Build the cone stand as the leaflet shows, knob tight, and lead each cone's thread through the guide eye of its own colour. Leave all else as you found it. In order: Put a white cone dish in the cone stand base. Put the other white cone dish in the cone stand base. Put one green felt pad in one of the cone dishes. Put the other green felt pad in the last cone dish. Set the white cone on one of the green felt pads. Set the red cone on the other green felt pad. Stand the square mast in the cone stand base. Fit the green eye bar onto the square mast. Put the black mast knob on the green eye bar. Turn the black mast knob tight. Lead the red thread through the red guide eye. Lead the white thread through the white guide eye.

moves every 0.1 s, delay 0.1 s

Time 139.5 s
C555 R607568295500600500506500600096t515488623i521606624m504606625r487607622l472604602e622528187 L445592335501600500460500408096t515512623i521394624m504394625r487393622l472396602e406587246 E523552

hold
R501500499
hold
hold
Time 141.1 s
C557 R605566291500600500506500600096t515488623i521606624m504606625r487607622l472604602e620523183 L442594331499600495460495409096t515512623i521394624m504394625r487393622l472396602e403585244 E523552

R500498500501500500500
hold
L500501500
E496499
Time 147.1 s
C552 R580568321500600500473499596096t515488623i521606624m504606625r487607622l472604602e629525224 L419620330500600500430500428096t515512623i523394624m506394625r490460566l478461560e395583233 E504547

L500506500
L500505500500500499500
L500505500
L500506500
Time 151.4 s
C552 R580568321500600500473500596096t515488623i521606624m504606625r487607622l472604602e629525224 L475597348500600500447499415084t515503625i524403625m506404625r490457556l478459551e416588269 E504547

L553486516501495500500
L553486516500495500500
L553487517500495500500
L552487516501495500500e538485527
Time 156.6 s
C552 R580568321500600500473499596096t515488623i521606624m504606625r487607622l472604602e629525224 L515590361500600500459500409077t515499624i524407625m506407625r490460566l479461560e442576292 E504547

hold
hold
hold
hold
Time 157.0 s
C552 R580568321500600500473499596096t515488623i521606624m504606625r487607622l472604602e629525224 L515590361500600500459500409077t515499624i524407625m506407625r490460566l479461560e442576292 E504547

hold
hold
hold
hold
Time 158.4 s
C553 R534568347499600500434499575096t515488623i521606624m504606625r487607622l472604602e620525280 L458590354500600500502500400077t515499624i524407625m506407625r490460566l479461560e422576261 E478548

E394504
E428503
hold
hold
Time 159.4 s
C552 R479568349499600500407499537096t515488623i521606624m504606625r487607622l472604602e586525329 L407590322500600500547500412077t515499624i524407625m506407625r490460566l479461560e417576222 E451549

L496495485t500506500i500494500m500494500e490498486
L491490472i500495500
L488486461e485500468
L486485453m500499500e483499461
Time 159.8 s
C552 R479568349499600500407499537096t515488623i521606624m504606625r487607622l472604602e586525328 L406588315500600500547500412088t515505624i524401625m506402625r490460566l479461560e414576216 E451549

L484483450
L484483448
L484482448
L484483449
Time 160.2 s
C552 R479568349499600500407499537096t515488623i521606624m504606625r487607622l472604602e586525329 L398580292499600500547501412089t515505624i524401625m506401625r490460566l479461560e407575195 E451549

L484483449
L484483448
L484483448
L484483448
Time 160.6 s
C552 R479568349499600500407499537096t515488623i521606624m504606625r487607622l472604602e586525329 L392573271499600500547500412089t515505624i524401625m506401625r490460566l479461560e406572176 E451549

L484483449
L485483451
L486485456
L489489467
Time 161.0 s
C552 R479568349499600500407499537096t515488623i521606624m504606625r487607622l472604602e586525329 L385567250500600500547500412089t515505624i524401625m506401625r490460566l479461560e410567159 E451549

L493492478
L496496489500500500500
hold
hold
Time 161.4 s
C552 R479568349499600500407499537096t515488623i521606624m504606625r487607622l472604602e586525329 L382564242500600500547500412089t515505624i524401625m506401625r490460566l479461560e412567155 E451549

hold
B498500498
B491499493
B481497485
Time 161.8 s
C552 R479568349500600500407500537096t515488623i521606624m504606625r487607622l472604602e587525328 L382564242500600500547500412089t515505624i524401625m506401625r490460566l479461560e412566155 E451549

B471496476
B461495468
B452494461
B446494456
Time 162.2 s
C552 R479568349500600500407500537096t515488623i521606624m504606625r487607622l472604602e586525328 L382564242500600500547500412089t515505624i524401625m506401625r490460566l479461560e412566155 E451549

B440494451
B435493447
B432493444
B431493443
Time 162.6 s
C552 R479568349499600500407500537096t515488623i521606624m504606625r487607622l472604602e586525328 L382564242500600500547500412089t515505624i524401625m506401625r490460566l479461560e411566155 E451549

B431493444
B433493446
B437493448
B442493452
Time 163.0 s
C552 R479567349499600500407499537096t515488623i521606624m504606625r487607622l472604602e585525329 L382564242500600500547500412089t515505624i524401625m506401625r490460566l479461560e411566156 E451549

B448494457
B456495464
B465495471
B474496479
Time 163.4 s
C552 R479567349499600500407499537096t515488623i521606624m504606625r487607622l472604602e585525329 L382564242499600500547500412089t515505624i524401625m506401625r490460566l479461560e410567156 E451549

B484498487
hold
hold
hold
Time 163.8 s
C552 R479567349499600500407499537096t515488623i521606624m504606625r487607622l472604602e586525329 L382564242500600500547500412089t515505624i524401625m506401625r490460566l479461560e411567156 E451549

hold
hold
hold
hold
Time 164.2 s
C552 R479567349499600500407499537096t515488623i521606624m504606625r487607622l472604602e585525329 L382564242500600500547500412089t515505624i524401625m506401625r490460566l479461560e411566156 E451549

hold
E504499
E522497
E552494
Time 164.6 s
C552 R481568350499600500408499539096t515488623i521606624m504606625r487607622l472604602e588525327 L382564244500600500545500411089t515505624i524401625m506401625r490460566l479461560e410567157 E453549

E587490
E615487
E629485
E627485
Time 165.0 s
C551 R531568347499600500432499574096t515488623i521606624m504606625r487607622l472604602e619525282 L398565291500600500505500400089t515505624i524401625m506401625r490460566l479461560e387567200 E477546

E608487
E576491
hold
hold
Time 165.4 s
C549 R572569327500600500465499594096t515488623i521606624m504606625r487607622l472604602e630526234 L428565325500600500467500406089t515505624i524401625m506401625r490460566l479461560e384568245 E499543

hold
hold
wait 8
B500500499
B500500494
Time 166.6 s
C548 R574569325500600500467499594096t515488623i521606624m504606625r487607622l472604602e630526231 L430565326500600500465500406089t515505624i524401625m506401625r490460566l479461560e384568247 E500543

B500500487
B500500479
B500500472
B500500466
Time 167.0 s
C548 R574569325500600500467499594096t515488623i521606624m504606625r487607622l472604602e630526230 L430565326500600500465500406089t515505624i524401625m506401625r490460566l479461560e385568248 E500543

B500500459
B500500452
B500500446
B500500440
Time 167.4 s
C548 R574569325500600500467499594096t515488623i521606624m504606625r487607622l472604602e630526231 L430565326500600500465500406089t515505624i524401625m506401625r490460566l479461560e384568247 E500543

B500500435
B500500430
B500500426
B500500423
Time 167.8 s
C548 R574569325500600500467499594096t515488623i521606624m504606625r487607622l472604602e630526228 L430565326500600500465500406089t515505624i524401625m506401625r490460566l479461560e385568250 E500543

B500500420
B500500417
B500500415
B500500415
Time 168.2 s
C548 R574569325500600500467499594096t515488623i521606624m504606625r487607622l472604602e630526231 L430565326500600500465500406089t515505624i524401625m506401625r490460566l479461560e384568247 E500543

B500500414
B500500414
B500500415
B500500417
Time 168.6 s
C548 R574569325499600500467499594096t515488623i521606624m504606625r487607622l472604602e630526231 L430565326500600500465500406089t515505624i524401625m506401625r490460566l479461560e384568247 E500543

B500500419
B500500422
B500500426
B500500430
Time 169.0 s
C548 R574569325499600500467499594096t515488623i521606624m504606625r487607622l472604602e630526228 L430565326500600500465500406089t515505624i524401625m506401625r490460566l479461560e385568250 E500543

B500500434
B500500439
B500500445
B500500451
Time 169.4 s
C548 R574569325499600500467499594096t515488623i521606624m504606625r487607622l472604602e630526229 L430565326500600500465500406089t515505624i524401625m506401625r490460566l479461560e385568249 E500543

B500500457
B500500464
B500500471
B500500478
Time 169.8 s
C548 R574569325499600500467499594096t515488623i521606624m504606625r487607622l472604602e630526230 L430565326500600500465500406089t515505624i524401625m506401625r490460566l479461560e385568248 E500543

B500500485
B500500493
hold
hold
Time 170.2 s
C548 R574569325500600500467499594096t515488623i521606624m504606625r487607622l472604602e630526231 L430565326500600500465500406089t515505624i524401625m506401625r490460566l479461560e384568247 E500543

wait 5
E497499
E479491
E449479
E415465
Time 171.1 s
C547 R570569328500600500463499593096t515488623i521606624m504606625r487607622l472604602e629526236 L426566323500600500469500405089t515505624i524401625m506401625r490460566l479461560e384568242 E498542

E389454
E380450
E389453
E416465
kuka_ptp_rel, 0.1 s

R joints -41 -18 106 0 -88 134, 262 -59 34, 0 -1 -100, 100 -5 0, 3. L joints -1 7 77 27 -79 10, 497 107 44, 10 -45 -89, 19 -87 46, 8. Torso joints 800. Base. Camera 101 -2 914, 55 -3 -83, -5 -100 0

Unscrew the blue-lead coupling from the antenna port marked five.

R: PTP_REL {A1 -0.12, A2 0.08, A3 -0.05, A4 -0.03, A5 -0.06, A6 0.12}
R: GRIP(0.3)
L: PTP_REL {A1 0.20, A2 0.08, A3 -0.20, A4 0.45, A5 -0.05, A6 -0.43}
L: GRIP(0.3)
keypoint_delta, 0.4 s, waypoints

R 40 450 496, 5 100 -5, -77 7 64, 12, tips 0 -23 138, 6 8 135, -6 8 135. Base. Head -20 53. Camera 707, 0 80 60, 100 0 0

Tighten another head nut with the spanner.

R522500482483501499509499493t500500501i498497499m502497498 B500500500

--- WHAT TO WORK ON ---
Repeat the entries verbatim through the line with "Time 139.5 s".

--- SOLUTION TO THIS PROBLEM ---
Build the cone stand as the leaflet shows, knob tight, and lead each cone's thread through the guide eye of its own colour. Leave all else as you found it. In order: Put a white cone dish in the cone stand base. Put the other white cone dish in the cone stand base. Put one green felt pad in one of the cone dishes. Put the other green felt pad in the last cone dish. Set the white cone on one of the green felt pads. Set the red cone on the other green felt pad. Stand the square mast in the cone stand base. Fit the green eye bar onto the square mast. Put the black mast knob on the green eye bar. Turn the black mast knob tight. Lead the red thread through the red guide eye. Lead the white thread through the white guide eye.

moves every 0.1 s, delay 0.1 s

Time 139.5 s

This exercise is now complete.